With a billion downloads and more than 150 million monthly active creators, PicsArt isn’t just one of the world’s largest creative platforms; it is also one of the fastest-growing ones. Currently, it spans the globe and is available in over 30 languages.
At its core, PicsArt is a platform for photo & video editing that delivers its services via a mobile app that allows its users to edit images and videos, as well as apply filters/effects at the touch of a button.
As the underlying technology, several powerful AI algorithms are used to deliver the app’s functionality. One of them is a facial keypoint detection (FKD) neural network that is used to process images that contain people's faces.
Detecting facial key points is a very challenging problem in the field of computer vision, since facial features vary greatly from one individual to another, and even for a single individual there is a large amount of variation due to 3D pose, size, position, viewing angle, and illumination conditions. In turn, it involves detecting a dozen facial key points such as centers and corners of eyes, the tip of the nose among other features.
Therefore, one can safely state that FKD is a quite computationally intensive task and it can especially become an issue when it comes to mobile processing, as there is a limited amount of hardware on a given device.
Whether a mobile app is using FKD or another type of neural network, it is essential to minimize the system response time in any mobile application to ensure that the app performs well for any user on any device. Thus, it is advised to optimize the underlying neural networks as much as possible.
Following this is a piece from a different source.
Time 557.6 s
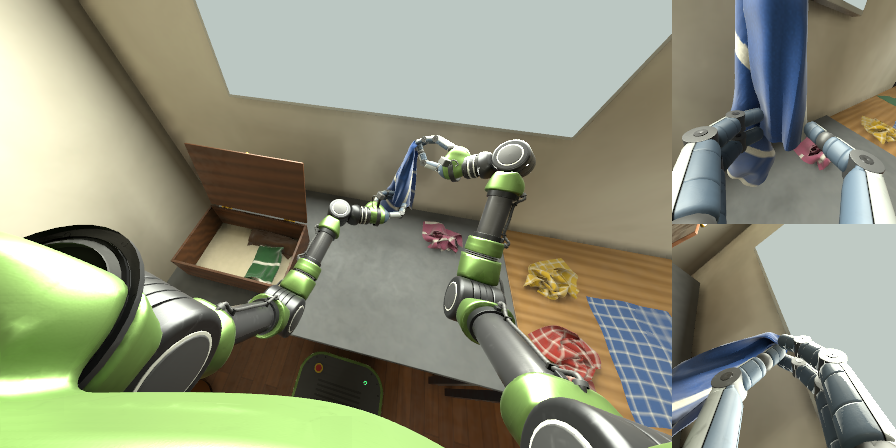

To deliver the best, most seamless user experience possible, PicsArt spent countless developer hours, used various tools that are available on the market, and carried out tons of trial and error to find the most optimal neural network architecture, thus cutting down on the system response time as much as possible. At that point, PicsArt had decreased it to 126 milliseconds.
To explore how to decrease the system response time even further, PicsArt asked enot.ai to find the optimal combination of hyperparameters from already optimised mobile blocks, thus further accelerating the underlying FKD neural network.
While the FKD neural network had already
been significantly optimized by PicsArt’s specialists and engineers,
enot.ai’s framework was able to further decrease the system response time
to 89 milliseconds, thus providing an additional +37% acceleration
that would translate to an even more improved user experience.
In turn, it is important to note that enot.ai’s framework is fully automated and the optimization on enot.ai’s side took only about a day of developer time - a fraction of the resources that PicsArt had spent up until that point. If enot.ai’s tools had been used from the very beginning, better functionality could have been brought to the app’s users significantly sooner,, at a fraction of the cost and time that it actually took.